Modern Love Hyderabad is set in Hyderabad and is based on the American television series Modern Love which itself is based on the weekly column of the same name published by The New York Times. The series premiered on 8 July 2022 on Amazon Prime Video to positive reviews from critics.

== Cast ==

| My Unlikely Pandemic Dream Partner | Fuzzy, Purple, and Full of Thorns | Why Did She Leave Me There? |
|---|---|---|
| Nithya Menen as Noori Hussain; Revathi as Meharunnisa, Noori's mother; Krishna Teja as Prakash, neighbour of Noori; Mayank Parak as Hussain, auto driver; Pradeep Rudra as Vinay, Noori's colleague; | Aadhi Pinisetty as Dr. Uday; Ritu Varma as Renuka "Renu"; C. V. L. Narasimha Rao as Renuka's father; Geetha Daasyam as Renuka's mother; Sree. M. Nivaas as Uday's father; Tripura. K as Uday's mother; Zainab Ali Sajjad as Naznim, Renuka's best friend; Tejaswini Bhattaru as Preeti, Rahul's wife; Renuka's ex-boyfriend; | Suhasini Maniratnam as Gangamma; Naresh Agastya as Rohan Durvraj 'RD'/'Rohan' AKA Ramulu.; |
| What Clown Wrote This Script? | About That Rustle in the Bushes | Finding Your Penguin |
| Abijeet Duddala as Ashwin; Malvika Nair as Vandana Bharadwaj 'Vinnie'; Sanjay Swaroop as Vinnie's father; Pramodini as Vinnie's mother; Bindu Chandramouli as Sakshi; Harshini Koduru as Simran; Silpa Chakravarthy as Model; Seeram Ramachandra Murty ( Maddy ) as Rohit; | Naresh as K. Sreedhar; Ulka Gupta as Sneha; Anirudh Pavithran as Jai, Sneha's love interest; Divyavani as Jyothika, Sreedhar's wife; Kruthika Roy Theresa as Raashi, Sneha's colleague; Eashaan Gandakam as Balu, a tech enthusiast who helps Sreeder spy on Sneha; | Komalee Prasad as Indu; Rag Mayur as Tarun, Indu's one-side lover; Priyanka Kolluru as Subha, Indu's best friend; Pawani Karanam as Ayesha; Bhavana Sagi as Srilekha; Karthikesh as Karn; Santhosh Balakrishna as Vivek, Indu's ex-lover; Srinivas Bogireddy as Narasimha, Indu's father; Ankith Koyya as Aadi (cameo appearance); |

== Episodes ==
The first season of the series has six episodes.

| Series | Episodes |  | Originally released |  |
|---|---|---|---|---|
| 1 | 6 |  | 8 July 2022 |  |

| No. | Title | Directed by | Written by | Original release date |
|---|---|---|---|---|
| 1 | "My Unlikely Pandemic Dream Partner" | Nagesh Kukunoor | Unknown | 8 July 2022 |
| 2 | "Fuzzy, Purple, and Full of Thorns" | Nagesh Kukunoor | Unknown | 8 July 2022 |
| 3 | "Why Did She Leave Me There?" | Nagesh Kukunoor | Unknown | 8 July 2022 |
| 4 | "What Clown Wrote This Script?" | Uday Gurrala | Unknown | 8 July 2022 |
| 5 | "About That Rustle in the Bushes" | Devika Bahudhanam | Unknown | 8 July 2022 |
| 6 | "Finding Your Penguin" | Venkatesh Maha | Unknown | 8 July 2022 |

== Production ==
Modern Love Hyderabad was filmed between September and November 2021. Speaking to The Hindu Elahe Hiptoola states that producing an anthology for a digital platform was not very different from producing a film. "Ultimately, it is like organising a baraat every day.
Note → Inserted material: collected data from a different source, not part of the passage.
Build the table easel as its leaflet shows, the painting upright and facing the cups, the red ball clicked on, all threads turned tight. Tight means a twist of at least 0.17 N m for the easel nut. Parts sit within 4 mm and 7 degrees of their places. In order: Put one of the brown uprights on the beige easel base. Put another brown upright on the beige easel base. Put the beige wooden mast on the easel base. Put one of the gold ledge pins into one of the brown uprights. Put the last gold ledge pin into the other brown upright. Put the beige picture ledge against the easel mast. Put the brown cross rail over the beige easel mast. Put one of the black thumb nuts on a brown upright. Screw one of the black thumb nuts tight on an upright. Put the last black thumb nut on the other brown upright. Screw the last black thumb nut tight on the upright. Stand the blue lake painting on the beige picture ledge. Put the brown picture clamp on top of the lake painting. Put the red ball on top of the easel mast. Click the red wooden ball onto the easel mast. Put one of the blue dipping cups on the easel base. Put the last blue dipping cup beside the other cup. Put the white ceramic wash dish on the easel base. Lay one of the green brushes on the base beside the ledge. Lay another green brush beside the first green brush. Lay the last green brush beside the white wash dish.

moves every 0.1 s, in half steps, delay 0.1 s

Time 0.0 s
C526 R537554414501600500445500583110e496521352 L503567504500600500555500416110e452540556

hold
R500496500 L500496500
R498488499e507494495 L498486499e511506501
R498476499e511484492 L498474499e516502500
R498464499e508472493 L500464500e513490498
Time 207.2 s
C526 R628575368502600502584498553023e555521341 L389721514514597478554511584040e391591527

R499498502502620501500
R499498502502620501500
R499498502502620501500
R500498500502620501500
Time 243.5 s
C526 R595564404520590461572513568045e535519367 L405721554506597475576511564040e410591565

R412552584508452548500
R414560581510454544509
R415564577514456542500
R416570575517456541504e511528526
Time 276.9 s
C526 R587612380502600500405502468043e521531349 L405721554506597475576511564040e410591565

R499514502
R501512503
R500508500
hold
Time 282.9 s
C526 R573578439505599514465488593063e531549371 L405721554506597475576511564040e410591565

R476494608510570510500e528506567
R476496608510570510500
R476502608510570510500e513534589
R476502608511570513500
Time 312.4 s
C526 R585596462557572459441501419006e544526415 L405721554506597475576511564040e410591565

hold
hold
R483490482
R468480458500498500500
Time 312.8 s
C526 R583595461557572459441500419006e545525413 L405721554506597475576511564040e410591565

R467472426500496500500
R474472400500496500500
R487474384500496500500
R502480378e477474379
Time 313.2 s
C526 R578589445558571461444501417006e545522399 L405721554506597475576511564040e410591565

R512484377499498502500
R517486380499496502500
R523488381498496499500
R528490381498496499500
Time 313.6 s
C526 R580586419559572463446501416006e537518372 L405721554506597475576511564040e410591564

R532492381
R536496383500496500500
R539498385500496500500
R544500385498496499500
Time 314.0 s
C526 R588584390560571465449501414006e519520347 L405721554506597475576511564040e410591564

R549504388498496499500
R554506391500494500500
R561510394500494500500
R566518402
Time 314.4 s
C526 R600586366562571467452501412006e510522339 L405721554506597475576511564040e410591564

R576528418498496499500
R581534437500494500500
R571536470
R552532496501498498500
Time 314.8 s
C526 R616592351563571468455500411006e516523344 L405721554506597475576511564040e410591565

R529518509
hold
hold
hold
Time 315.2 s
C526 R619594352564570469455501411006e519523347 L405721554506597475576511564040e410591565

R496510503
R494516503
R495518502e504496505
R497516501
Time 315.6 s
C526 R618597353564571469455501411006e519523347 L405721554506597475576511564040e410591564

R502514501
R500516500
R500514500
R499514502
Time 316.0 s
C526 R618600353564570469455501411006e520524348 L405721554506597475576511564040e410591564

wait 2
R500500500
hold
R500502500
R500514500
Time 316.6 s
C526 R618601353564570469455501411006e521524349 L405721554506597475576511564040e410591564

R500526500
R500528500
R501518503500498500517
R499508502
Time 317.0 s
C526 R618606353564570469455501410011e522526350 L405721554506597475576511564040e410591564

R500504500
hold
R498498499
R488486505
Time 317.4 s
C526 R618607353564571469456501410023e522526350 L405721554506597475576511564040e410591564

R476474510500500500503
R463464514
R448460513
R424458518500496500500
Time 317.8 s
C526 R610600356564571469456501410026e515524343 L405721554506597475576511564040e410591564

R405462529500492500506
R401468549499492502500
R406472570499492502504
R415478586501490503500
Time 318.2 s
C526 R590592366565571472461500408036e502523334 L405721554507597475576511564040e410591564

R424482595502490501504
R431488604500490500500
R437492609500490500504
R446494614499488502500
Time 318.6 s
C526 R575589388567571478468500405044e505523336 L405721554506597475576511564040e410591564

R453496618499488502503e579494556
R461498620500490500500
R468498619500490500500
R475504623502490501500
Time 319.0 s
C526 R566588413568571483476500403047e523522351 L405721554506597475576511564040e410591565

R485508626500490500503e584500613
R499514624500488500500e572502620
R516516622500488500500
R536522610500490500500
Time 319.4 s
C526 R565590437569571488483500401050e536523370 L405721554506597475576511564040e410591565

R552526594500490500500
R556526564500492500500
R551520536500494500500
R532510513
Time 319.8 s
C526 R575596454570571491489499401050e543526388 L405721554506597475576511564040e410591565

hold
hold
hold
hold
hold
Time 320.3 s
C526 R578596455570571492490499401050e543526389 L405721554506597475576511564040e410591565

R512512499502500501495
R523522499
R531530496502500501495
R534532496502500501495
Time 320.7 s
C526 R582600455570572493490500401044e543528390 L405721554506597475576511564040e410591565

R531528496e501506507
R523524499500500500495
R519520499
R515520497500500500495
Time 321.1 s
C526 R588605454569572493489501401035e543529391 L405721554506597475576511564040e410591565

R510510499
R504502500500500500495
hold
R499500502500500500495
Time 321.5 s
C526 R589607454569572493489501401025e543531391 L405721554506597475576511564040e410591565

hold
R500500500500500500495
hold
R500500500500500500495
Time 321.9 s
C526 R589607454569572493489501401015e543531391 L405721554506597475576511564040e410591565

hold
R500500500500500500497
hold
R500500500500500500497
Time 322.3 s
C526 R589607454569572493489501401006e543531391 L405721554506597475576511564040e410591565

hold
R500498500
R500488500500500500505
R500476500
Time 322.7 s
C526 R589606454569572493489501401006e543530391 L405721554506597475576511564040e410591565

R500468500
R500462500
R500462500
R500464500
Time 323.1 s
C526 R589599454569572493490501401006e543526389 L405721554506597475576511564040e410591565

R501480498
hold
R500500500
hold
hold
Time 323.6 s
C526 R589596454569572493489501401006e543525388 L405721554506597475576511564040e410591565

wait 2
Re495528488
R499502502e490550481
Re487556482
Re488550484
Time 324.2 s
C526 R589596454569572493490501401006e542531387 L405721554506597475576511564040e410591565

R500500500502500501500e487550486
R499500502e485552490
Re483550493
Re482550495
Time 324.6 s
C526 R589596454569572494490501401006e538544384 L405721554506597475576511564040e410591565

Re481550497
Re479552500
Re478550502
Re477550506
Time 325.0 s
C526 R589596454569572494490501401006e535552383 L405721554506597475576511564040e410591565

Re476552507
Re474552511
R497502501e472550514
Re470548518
No one will tell you that the food is good, but someone will complain namak kam tha (the salt was less). For cinema, my task begins with raising funds and ends with finding distributors. In this case, Prime Video gave me enough freedom and also gently reminded me of regulations when needed. For example, I did not know that we cannot shoot with kids beyond 7p.m. I had not followed such rules during the making of Rockford or Dhanak. This was a learning experience." Director Uday Gurrala told News18: "In my story titled ‘What Clown Wrote This!’, you will see universal themes but from a distinctly Telugu lens and that's what makes it so interesting. We’ve delved deep into the psyche of the Telugu man (and woman) to understand what makes today's generation tick".

== Release ==
The series was released on Amazon Prime Video on 8 July 2022.

== Reception ==
Janani K of India Today rated the series 2.5 out of 5 stars and wrote "The show aims to tug at our heartstrings, but settles for more melodrama". Saibal Chatterjee of NDTV rated the series 2.5 out of 5 stars and wrote "Revathy, outstanding as ever, conveys a range of emotions with mere glances and gestures. Nithya Menen is luminous".